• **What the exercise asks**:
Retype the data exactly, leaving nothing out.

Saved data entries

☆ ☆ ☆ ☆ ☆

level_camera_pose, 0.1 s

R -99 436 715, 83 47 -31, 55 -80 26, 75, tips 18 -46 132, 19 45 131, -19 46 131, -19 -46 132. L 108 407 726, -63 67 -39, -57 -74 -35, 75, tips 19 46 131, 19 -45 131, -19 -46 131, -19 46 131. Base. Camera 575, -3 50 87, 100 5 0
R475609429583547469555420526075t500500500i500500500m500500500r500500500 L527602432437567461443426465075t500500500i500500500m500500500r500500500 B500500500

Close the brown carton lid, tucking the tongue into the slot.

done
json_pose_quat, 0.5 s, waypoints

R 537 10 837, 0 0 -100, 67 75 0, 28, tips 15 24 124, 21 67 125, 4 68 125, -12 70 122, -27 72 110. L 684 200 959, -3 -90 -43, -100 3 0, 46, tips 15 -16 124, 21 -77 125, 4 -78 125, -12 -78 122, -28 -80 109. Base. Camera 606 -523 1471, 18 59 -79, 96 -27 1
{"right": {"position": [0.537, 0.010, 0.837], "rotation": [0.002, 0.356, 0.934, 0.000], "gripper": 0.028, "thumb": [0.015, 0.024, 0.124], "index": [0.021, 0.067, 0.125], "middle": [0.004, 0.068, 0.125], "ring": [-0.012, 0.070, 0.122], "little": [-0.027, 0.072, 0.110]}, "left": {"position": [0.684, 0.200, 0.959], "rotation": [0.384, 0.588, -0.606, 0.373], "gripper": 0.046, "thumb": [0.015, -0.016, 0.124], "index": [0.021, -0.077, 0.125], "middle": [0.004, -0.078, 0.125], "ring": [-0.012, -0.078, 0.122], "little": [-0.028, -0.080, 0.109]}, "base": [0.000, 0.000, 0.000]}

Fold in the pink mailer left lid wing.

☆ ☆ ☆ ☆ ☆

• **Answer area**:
level_camera_pose, 0.1 s

R -99 436 715, 83 47 -31, 55 -80 26, 75, tips 18 -46 132, 19 45 131, -19 46 131, -19 -46 132. L 108 407 726, -63 67 -39, -57 -74 -35, 75, tips 19 46 131, 19 -45 131, -19 -46 131, -19 46 131. Base. Camera 575, -3 50 87, 100 5 0
R475609429583547469555420526075t500500500i500500500m500500500r500500500 L527602432437567461443426465075t500500500i500500500m500500500r500500500 B500500500

Close the brown carton lid, tucking the tongue into the slot.

done
json_pose_quat, 0.5 s, waypoints

R 537 10 837, 0 0 -100, 67 75 0, 28, tips 15 24 124, 21 67 125, 4 68 125, -12 70 122, -27 72 110. L 684 200 959, -3 -90 -43, -100 3 0, 46, tips 15 -16 124, 21 -77 125, 4 -78 125, -12 -78 122, -28 -80 109. Base. Camera 606 -523 1471, 18 59 -79, 96 -27 1
{"right": {"position": [0.537, 0.010, 0.837], "rotation": [0.002, 0.356, 0.934, 0.000], "gripper": 0.028, "thumb": [0.015, 0.024, 0.124], "index": [0.021, 0.067, 0.125], "middle": [0.004, 0.068, 0.125], "ring": [-0.012, 0.070, 0.122], "little": [-0.027, 0.072, 0.110]}, "left": {"position": [0.684, 0.200, 0.959], "rotation": [0.384, 0.588, -0.606, 0.373], "gripper": 0.046, "thumb": [0.015, -0.016, 0.124], "index": [0.021, -0.077, 0.125], "middle": [0.004, -0.078, 0.125], "ring": [-0.012, -0.078, 0.122], "little": [-0.028, -0.080, 0.109]}, "base": [0.000, 0.000, 0.000]}

Fold in the pink mailer left lid wing.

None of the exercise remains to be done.